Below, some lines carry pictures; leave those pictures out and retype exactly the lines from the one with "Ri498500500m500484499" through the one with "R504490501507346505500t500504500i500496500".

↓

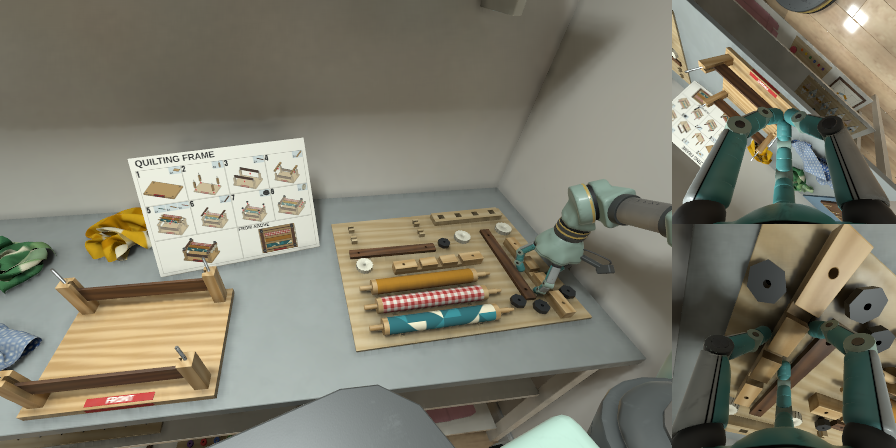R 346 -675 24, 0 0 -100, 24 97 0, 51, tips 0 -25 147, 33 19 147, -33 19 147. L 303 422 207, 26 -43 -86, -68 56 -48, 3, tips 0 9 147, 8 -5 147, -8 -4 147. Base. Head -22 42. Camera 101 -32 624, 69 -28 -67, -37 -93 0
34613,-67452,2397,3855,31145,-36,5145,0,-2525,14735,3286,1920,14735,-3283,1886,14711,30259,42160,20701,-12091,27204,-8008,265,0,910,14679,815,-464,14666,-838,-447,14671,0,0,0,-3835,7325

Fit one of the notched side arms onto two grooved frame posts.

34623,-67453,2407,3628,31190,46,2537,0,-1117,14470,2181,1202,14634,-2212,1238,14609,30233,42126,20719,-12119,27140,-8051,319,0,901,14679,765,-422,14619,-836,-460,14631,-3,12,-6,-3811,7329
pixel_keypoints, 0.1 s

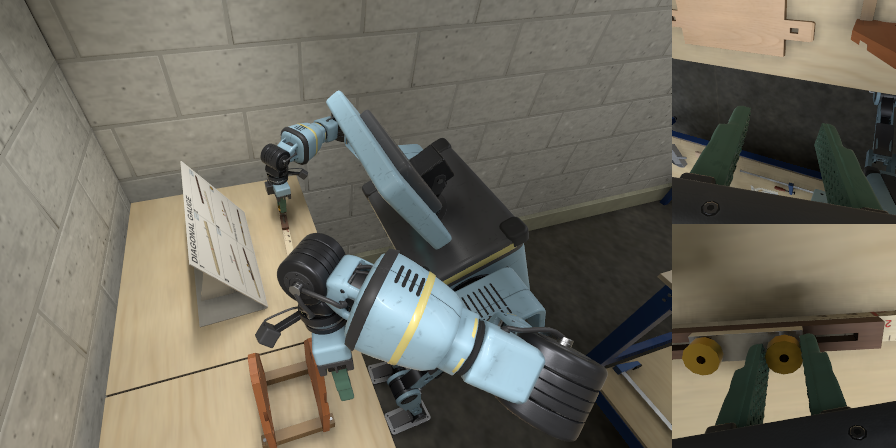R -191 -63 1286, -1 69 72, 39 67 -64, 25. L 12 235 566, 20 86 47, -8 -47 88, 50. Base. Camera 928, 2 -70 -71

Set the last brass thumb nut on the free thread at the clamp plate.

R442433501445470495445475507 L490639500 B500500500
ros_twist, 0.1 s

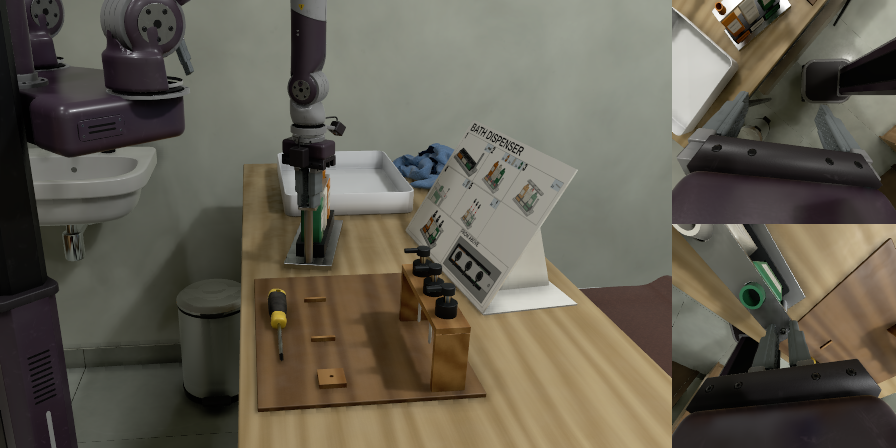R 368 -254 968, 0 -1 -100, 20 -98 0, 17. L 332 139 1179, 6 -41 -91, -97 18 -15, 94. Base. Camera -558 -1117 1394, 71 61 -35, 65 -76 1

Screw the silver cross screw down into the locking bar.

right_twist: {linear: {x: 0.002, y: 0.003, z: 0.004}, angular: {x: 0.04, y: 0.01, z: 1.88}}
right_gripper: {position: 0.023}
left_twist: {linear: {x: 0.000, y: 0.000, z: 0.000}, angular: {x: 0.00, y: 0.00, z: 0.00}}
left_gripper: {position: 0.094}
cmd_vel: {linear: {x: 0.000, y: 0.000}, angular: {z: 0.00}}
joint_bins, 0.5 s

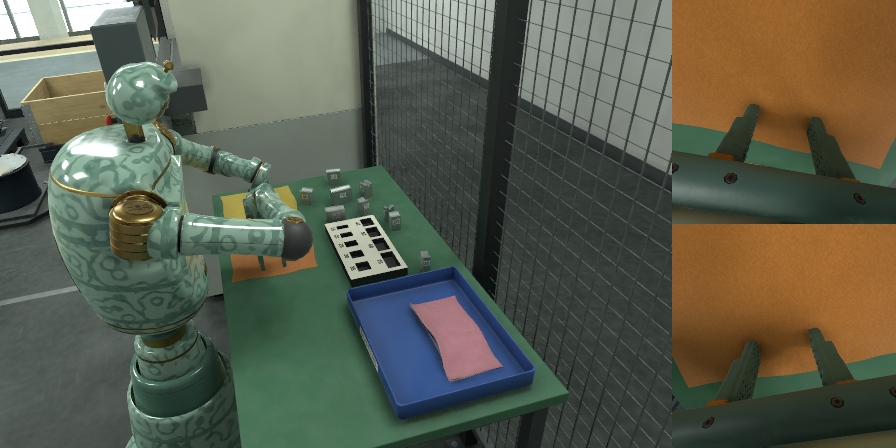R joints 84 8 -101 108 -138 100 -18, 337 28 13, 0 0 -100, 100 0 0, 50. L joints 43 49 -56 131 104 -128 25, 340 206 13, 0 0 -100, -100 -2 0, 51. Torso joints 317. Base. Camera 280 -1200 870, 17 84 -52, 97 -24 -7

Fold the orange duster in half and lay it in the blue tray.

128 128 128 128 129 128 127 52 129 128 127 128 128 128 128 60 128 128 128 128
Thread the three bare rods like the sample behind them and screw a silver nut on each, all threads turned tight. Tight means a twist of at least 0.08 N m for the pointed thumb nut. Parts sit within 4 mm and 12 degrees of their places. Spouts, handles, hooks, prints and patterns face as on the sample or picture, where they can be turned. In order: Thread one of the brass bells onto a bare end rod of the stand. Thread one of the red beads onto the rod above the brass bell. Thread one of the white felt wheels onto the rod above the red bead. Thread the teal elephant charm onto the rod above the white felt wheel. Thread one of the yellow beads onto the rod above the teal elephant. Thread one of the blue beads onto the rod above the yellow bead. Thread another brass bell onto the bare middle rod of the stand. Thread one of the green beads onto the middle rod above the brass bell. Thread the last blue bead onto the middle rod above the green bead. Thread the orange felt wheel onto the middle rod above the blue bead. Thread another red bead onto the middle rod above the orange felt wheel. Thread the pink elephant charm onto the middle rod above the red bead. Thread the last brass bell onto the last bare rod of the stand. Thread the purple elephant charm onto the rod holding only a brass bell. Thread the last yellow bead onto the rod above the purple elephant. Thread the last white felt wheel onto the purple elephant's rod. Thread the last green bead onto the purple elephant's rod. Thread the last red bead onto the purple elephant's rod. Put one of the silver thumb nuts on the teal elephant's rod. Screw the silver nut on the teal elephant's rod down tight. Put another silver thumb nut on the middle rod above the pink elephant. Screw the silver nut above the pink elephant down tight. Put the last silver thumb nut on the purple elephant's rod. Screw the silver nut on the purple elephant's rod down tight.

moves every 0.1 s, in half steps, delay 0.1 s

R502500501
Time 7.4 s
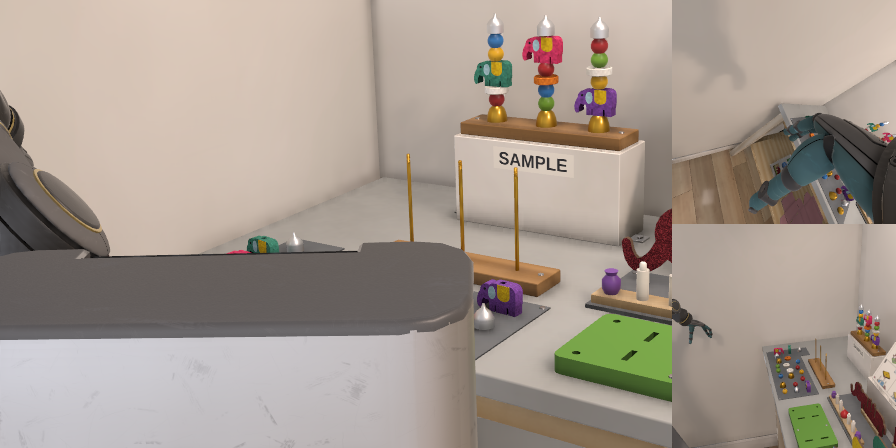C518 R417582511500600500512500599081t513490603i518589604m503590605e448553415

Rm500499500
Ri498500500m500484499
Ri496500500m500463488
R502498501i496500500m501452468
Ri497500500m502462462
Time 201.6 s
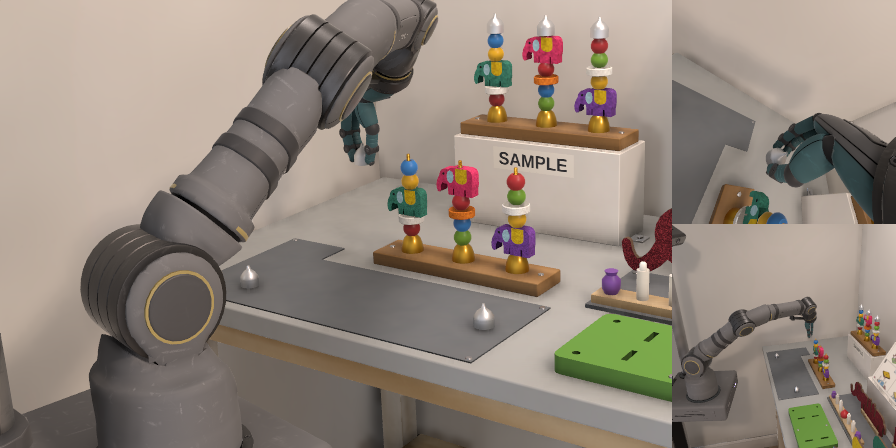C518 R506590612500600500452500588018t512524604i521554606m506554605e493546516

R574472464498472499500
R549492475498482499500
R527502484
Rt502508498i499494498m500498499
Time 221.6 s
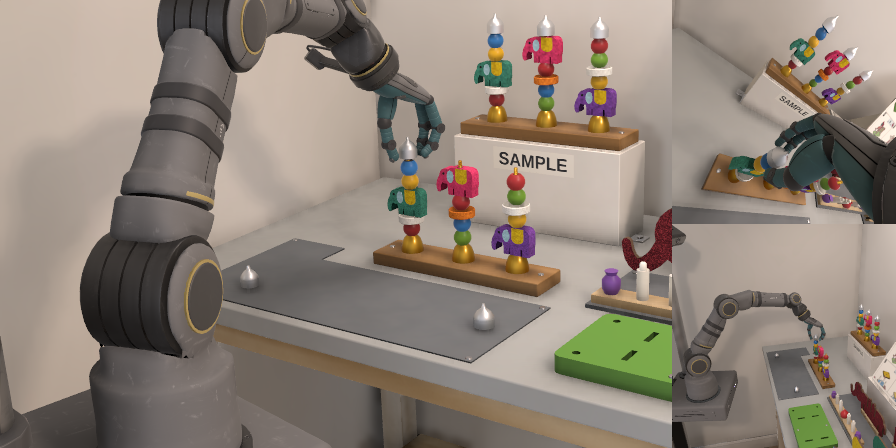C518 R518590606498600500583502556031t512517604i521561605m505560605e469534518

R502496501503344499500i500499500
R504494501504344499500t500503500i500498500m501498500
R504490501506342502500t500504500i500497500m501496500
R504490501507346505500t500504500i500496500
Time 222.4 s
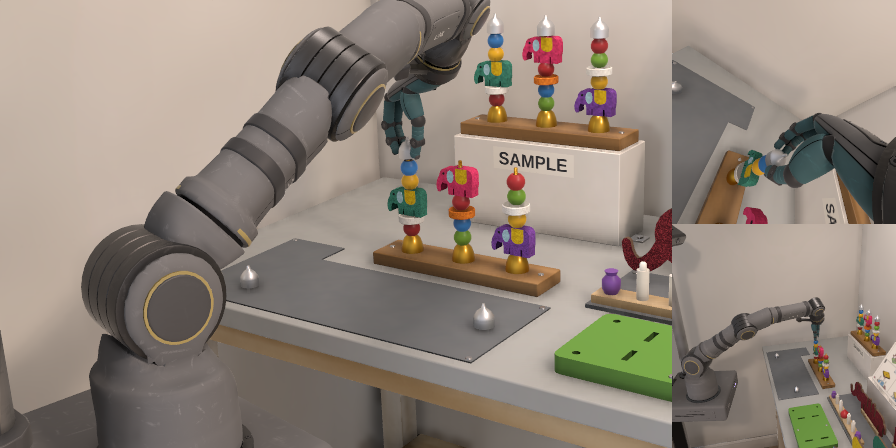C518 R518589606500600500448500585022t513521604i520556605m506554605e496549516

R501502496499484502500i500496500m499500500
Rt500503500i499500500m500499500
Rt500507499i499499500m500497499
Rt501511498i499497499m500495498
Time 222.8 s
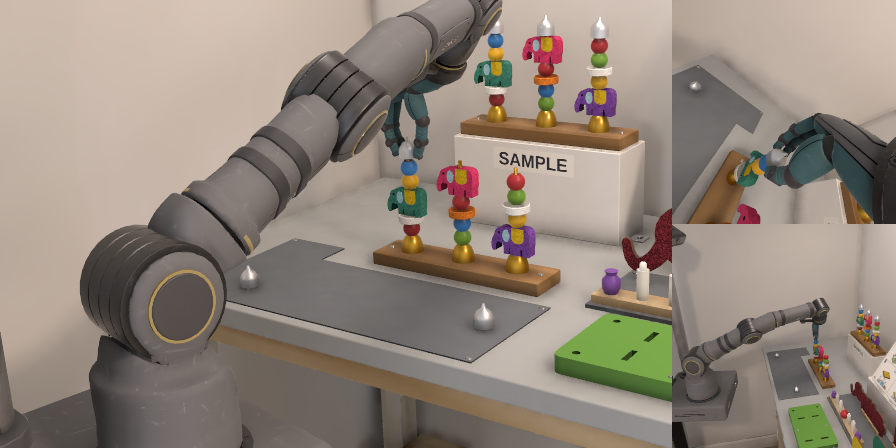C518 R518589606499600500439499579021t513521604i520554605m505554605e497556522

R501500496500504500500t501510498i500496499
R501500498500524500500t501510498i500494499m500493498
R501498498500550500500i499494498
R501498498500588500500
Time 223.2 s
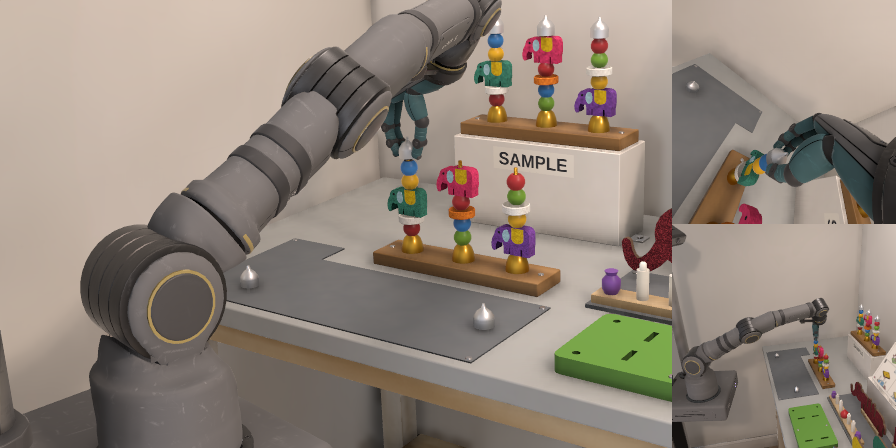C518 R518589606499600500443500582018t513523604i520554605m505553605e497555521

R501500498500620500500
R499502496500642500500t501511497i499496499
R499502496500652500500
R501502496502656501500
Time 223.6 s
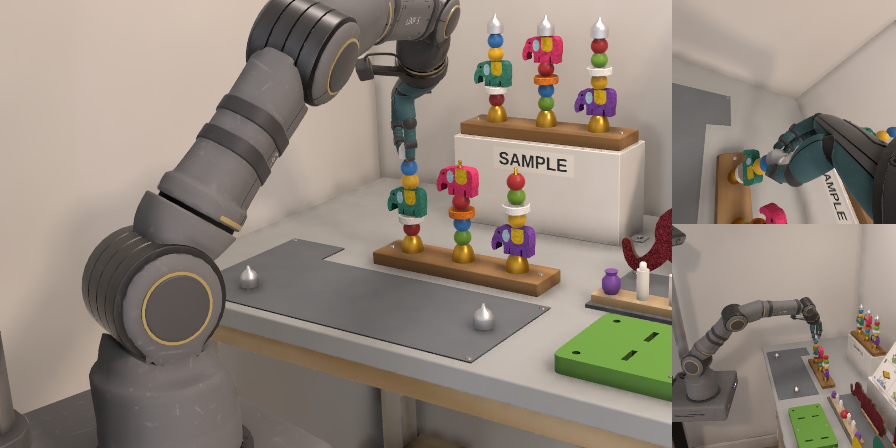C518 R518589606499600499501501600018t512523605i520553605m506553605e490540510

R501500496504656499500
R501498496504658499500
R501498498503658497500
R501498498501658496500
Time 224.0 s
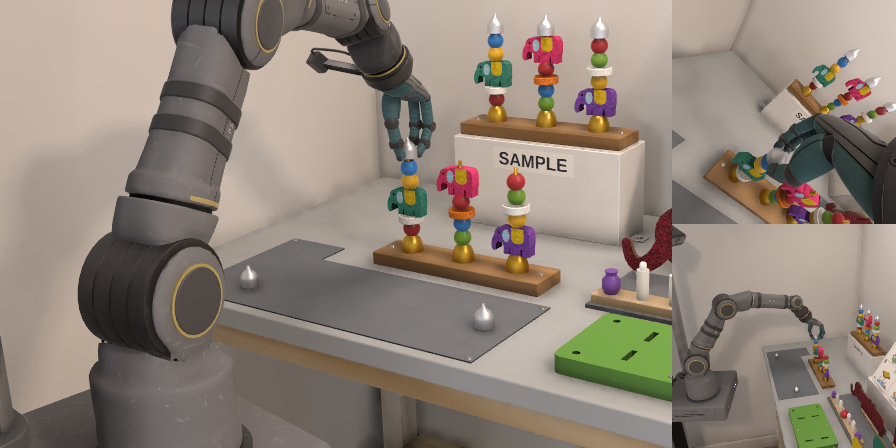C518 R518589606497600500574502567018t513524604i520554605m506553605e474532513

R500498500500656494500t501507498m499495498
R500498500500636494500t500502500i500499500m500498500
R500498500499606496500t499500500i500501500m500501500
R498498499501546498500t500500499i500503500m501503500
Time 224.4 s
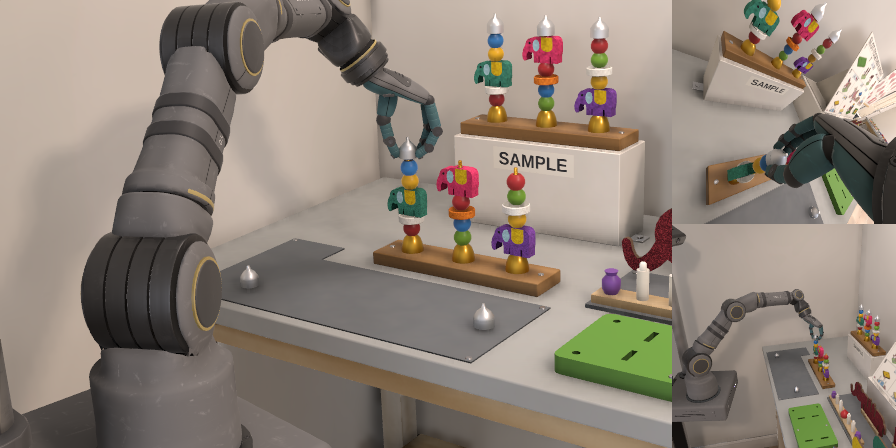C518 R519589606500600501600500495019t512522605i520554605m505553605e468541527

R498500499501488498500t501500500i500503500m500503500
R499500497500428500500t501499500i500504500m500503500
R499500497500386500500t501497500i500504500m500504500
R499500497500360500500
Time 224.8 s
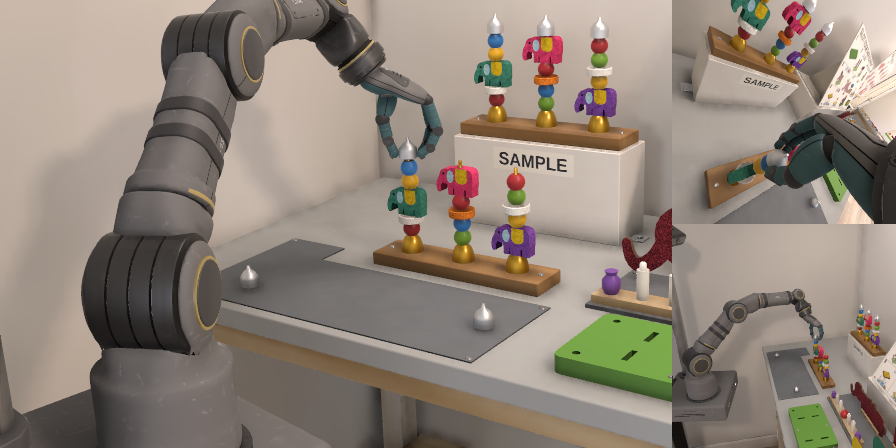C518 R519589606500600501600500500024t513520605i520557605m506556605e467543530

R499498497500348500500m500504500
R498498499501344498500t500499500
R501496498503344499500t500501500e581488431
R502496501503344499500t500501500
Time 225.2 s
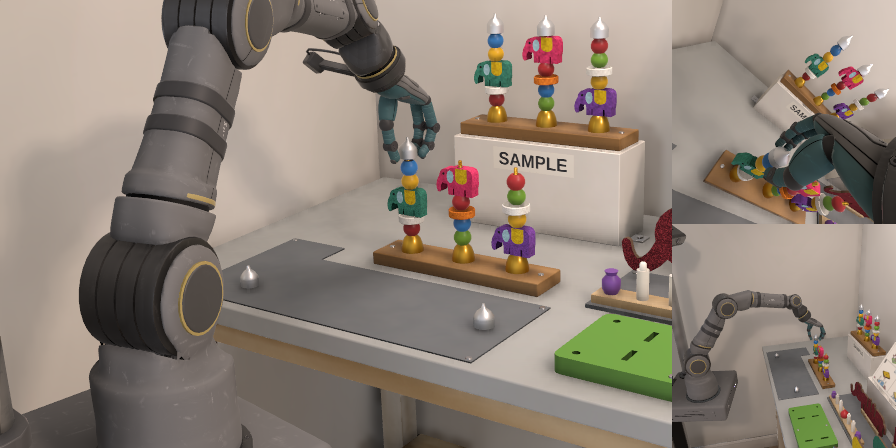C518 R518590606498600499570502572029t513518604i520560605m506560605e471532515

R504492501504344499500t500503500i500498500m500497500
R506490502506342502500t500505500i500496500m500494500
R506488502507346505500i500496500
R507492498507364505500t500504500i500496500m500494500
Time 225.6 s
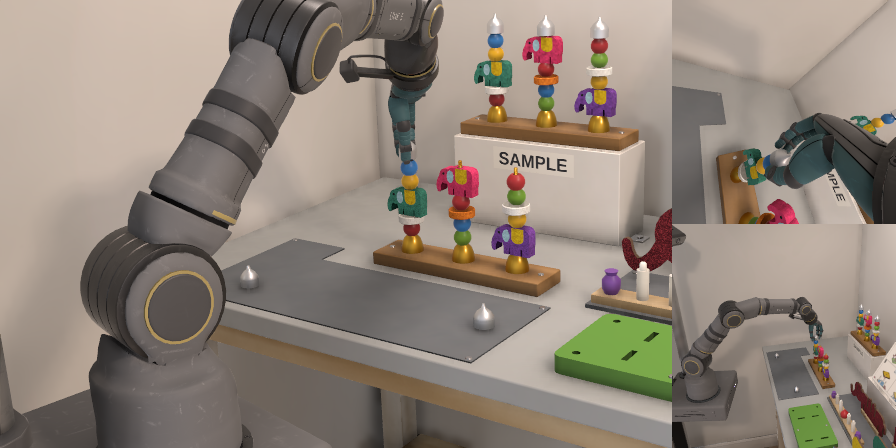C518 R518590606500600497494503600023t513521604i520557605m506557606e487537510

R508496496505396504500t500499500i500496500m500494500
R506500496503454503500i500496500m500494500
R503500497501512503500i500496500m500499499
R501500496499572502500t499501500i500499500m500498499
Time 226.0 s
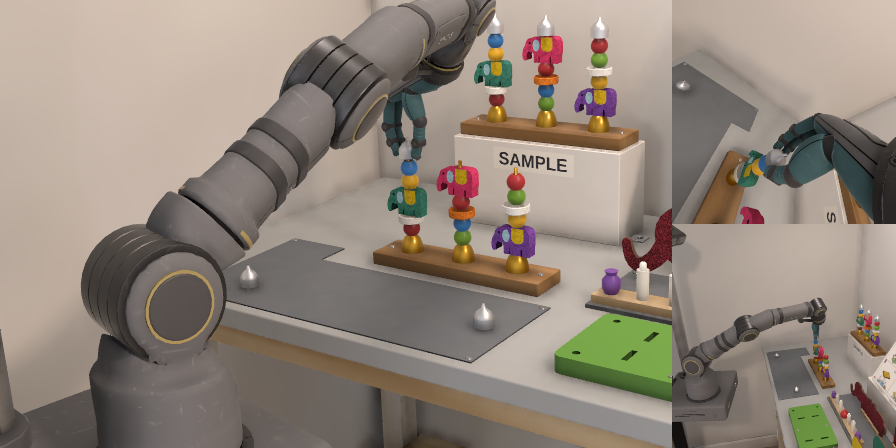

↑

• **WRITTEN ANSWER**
Ri498500500m500484499
Ri496500500m500463488
R502498501i496500500m501452468
Ri497500500m502462462
Time 201.6 s
C518 R506590612500600500452500588018t512524604i521554606m506554605e493546516

R574472464498472499500
R549492475498482499500
R527502484
Rt502508498i499494498m500498499
Time 221.6 s
C518 R518590606498600500583502556031t512517604i521561605m505560605e469534518

R502496501503344499500i500499500
R504494501504344499500t500503500i500498500m501498500
R504490501506342502500t500504500i500497500m501496500
R504490501507346505500t500504500i500496500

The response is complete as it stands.